In American politics, midterm elections can’t be fully understood by simply considering the President’s agenda or its implementation. We have to consider the political parties and their bases. Presidential election years are typically high turnout, with more low frequency voters and independents. Midterm elections are far more partisan, and the electorates tend to be comprised of older voters who vote at a higher rate. The President’s base tends to be less interested in midterm elections for one of several reasons:

· They feel they already won the last Presidential election and there is no need to turnout

· Reality has set in, and the President isn’t able to keep all the promises made during the campaign

· They feel alienated by the choices the President has made

Meanwhile, the opposition is energized. “Unity” of the opposition party is irrelevant, opposition voters are motivated to end the status quo. They tend to get more motivated as the President in power successfully implements their agenda. More of these higher partisan voters turnout, and they tend to “nationalize” local elections, blaming the party in power nationally for things happening locally in their states and districts. This often leads to a significant loss of seats for the party in control of the Presidency.

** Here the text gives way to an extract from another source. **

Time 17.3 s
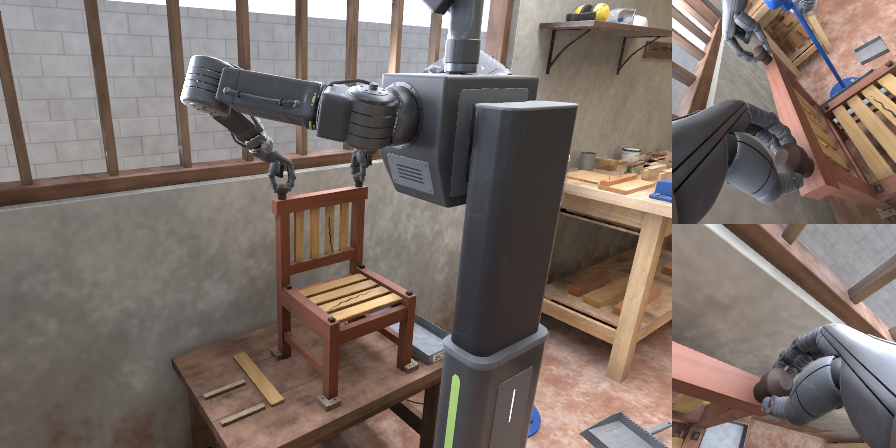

This Phenomena Is Why The First 100 Days Are So Critical

Virtually all Presidents can expect to lose a significant number of seats in the midterm elections, for purely structural reasons. Midterm losses aren’t a true referendum on the President in the way that Presidential year elections are (higher turnout, more representative electorate). That is why the President’s first 100 days are so critical — if major legislative tasks can’t be completed before the first midterm election, they run the risk of never happening. That is because the composition of Congress can change so dramatically that partisan policies can no longer be pursued after the midterms. The Affordable Care Act wouldn’t have passed after the 2010 midterms, for example. It is why Trump is unlikely to secure any meaningful legislation after the 2018 midterms. Presidents must make meaningful legislative progress immediately in their tenure, as it is typically becomes politically impossible after midterm elections.

Expect Future Presidents To Continue The Trend

Proponents of the narrative discussed earlier often imply that an uber-progressive President would somehow be able to avoid steep midterm Congressional losses. History shows us the exact opposite of this — virtually all Presidents face significant midterm losses, be it a liberal or a conservative. Ideology and implementation of policy is irrelevant. There is no scenario in which a President Bernie Sanders (lol, I know right) would avoid steep midterm losses. Voters should expect the President they elect to lose seats in the midterms, as it is a historical norm.